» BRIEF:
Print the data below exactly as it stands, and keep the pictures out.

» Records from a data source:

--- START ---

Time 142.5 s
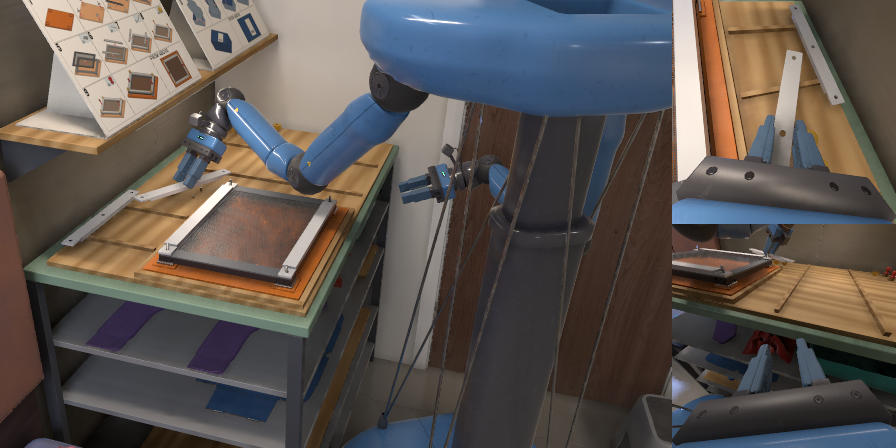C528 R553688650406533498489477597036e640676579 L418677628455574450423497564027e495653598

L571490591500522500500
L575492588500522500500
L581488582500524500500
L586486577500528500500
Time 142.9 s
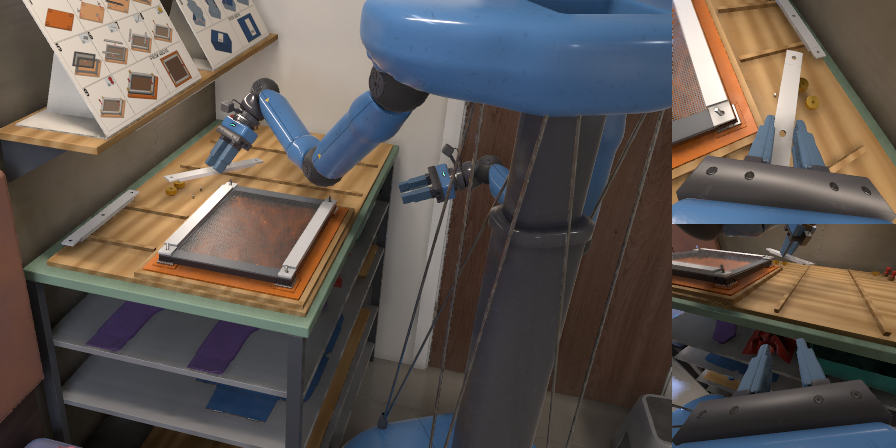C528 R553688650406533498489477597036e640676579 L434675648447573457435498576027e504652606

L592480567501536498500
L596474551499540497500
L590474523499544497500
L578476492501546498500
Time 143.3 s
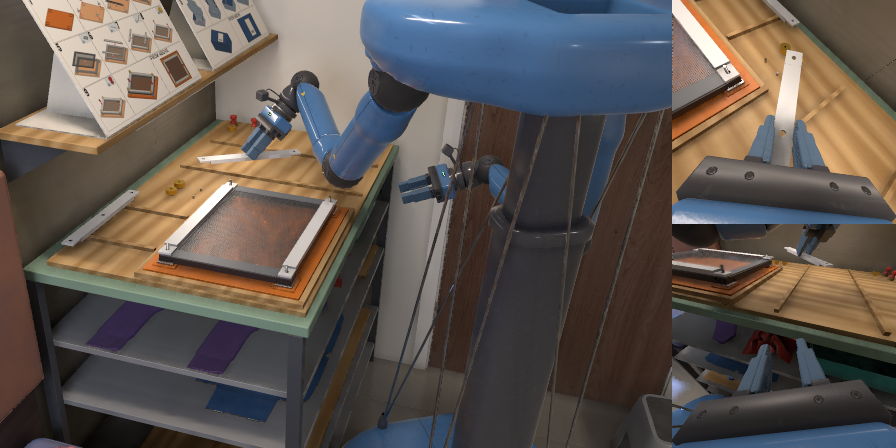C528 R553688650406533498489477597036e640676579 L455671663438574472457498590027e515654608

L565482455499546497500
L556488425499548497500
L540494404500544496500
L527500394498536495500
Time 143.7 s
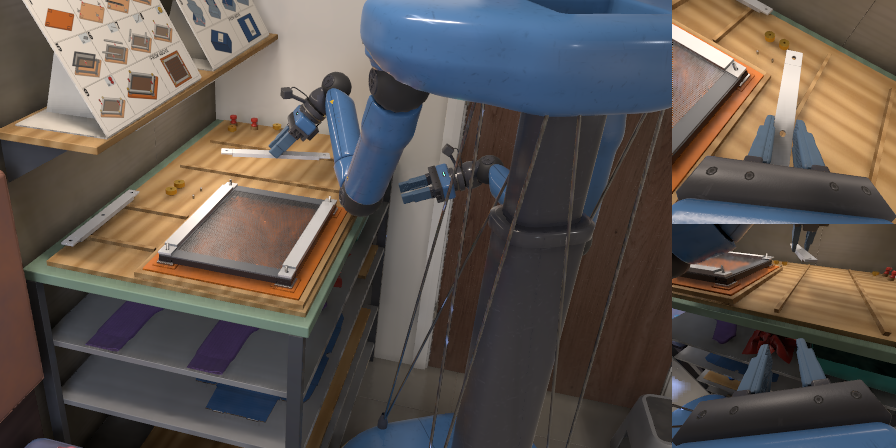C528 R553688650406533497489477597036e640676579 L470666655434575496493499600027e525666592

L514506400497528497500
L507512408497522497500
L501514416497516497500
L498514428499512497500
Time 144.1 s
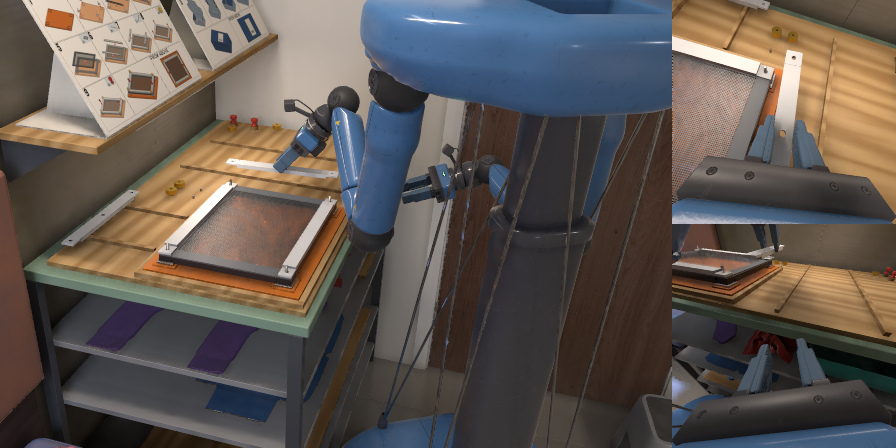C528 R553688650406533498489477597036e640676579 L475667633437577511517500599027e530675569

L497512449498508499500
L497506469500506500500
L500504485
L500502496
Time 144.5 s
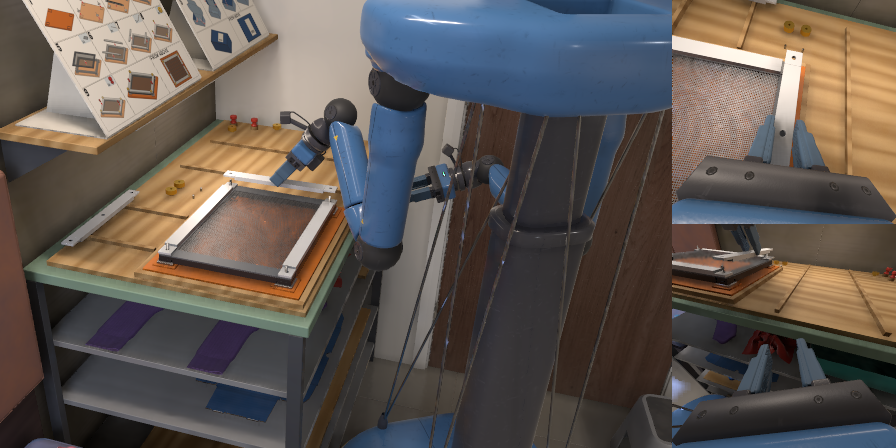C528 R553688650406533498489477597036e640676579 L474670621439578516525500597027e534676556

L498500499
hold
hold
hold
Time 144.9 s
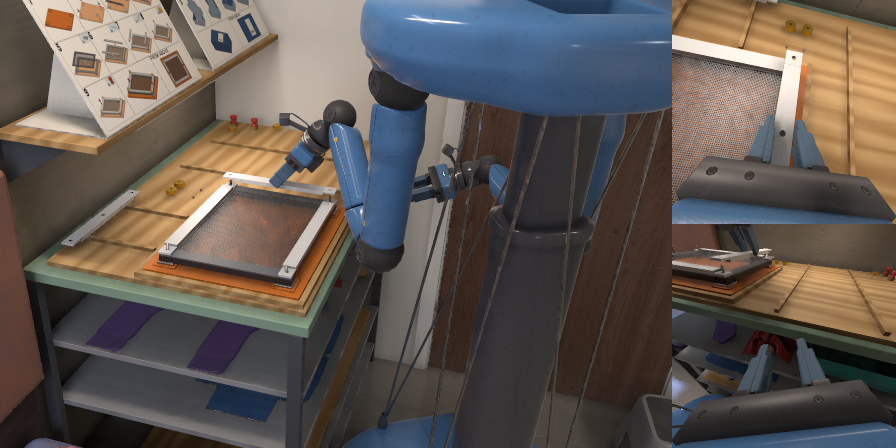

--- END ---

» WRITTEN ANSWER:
Time 142.5 s
C528 R553688650406533498489477597036e640676579 L418677628455574450423497564027e495653598

L571490591500522500500
L575492588500522500500
L581488582500524500500
L586486577500528500500
Time 142.9 s
C528 R553688650406533498489477597036e640676579 L434675648447573457435498576027e504652606

L592480567501536498500
L596474551499540497500
L590474523499544497500
L578476492501546498500
Time 143.3 s
C528 R553688650406533498489477597036e640676579 L455671663438574472457498590027e515654608

L565482455499546497500
L556488425499548497500
L540494404500544496500
L527500394498536495500
Time 143.7 s
C528 R553688650406533497489477597036e640676579 L470666655434575496493499600027e525666592

L514506400497528497500
L507512408497522497500
L501514416497516497500
L498514428499512497500
Time 144.1 s
C528 R553688650406533498489477597036e640676579 L475667633437577511517500599027e530675569

L497512449498508499500
L497506469500506500500
L500504485
L500502496
Time 144.5 s
C528 R553688650406533498489477597036e640676579 L474670621439578516525500597027e534676556

L498500499
hold
hold
hold
Time 144.9 s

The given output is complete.